或许她也是在三年时间里,一点点被磨耗掉棱角,这回多半觉得自己撞到南墙……
毕竟命悬一线、生死关头走了一遭,害怕了也正常。但三年夫妻名分不假,宁昭觉得有些事自己还是要说清楚。
宁昭道:“本王不会管你再嫁,你再嫁如何、是你自己的事。皇室宗亲这边可能会对你有些意见,本王会说服父皇母后,只是你也要明白,你不可能像现在这样高嫁。你的身份、对你再嫁夫家肯定会有影响,你要做好心里准备。”
“是,臣妾明白。”与宁昭的认真相比,甄蓉儿就显得有些敷衍随意。
宁昭怎么看甄蓉儿都不像是要和离的情绪,他怀疑甄蓉儿是有些烧糊涂了。宁昭抬手摸甄蓉儿额头,发现还是有些余热。
宁昭表面微叹,心里却缓了一口气,有种‘无奈’‘原来如此’的感觉。
宁昭道:“你现在还不清醒,等你病好了再跟本王说,本王给你时间考虑。”
宁昭起身要离开,甄蓉儿却忽然抓住他的衣袖。宁昭有些莫名,他回头看向甄蓉儿,只觉得病中的甄蓉儿、做着示弱的动作,有些讨好撒娇,难以表述的‘软’。

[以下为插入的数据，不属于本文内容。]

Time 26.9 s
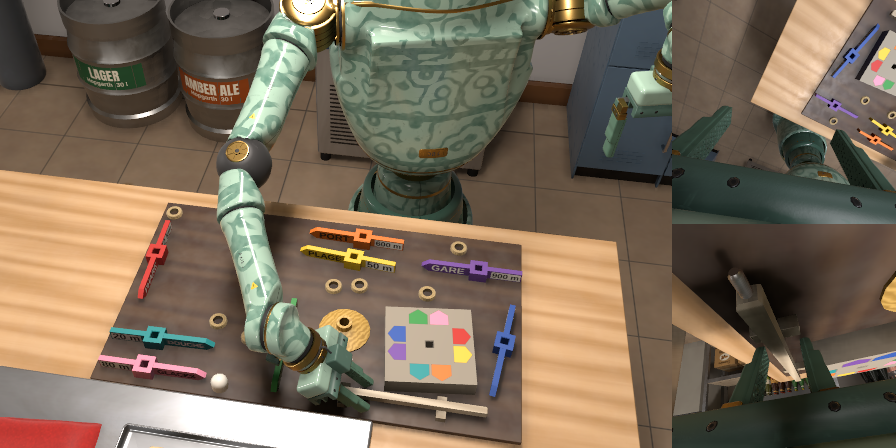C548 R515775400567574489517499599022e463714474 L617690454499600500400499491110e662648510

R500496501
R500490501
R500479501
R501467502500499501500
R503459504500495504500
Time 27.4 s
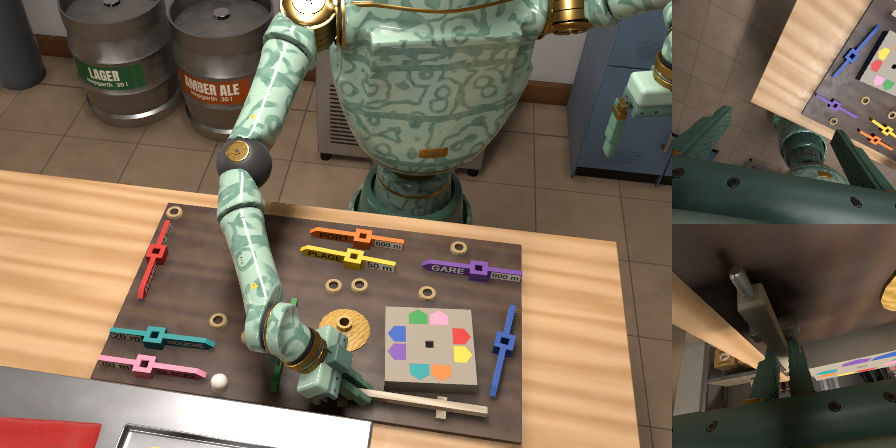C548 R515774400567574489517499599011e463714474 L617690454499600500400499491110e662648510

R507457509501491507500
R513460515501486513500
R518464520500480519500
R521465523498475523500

“臣妾愿意和离。”甄蓉儿一字一顿的表态,像是生怕宁昭没有听懂她的意思,补充道:“如果王爷可以说服父皇母后,臣妾愿意。”
那股压在心头、奇怪的感觉又出现了。
宁昭沉着脸掰开甄蓉儿的手,用连自己都无法察觉的冷言、厉声道:“那你就安分地待到那时候,不要再闹出什么岔子,给人添麻烦。”

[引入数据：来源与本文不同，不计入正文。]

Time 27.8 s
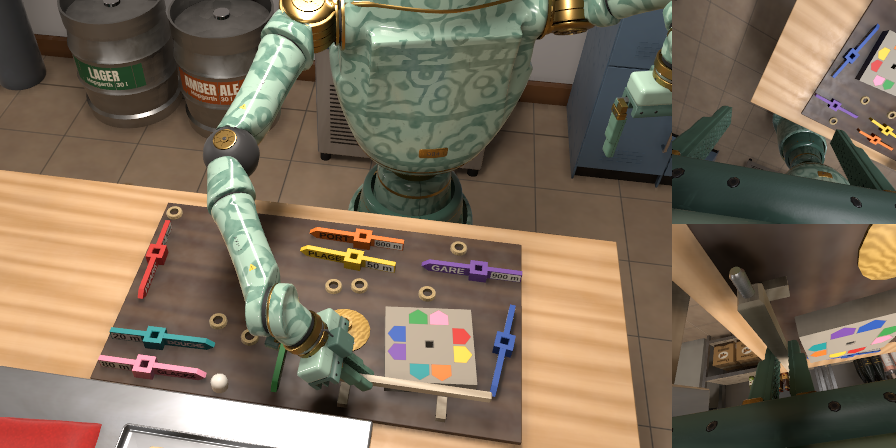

宁昭留下话后便要离开,他迈开步子,像是忽然想起什么,对甄蓉儿道:“首先就是你的那个护卫,蒙面黑衣的打扮到底有没有把皇子护卫放在眼里。让他卸去伪装,到管家那换个明点的身份,本王警告过你,要他多学规矩,出了什么事、别怪本王不帮你。”
甄蓉儿这才想起,似乎是余烬救的自己。
她与宁昭缓声道:“是,臣妾即刻让他去办。”
宁昭甩袖而去,也没再多留一刻。
等宁昭走远,甄蓉儿苦着脸、掀开被子想下床。
暗处、余烬的身影忽然出现,他走到甄蓉儿床沿,抓着被子将甄蓉儿摁回原位。
甄蓉儿抬头正想抗议,嘴里被余烬塞了一块软糯方糖。甄蓉儿含着糖,面容上的苦色才渐渐消退。
“谢谢……”甄蓉儿含糊道谢。她拉高被子躲回被窝,整个人变得温顺放松下来。
宁昭没有看错,病中的甄蓉儿确实有种一别以往的乖顺。
余烬复又去给甄蓉儿倒了杯温水,待她洗去嘴里苦味。
所以人都以为,甄蓉儿身体有恙,被寄养在外祖家,其实并非如此。甄蓉儿从小到大都很少生病,她讨厌药材煎熬过的苦味,偶尔受寒逼不得已,喝得都很痛苦、过程尤为漫长。
适才宁昭在旁盯着,甄蓉儿不敢表现出来,只能当着他的面喝下,然后忍着反胃的感觉、与宁昭对话。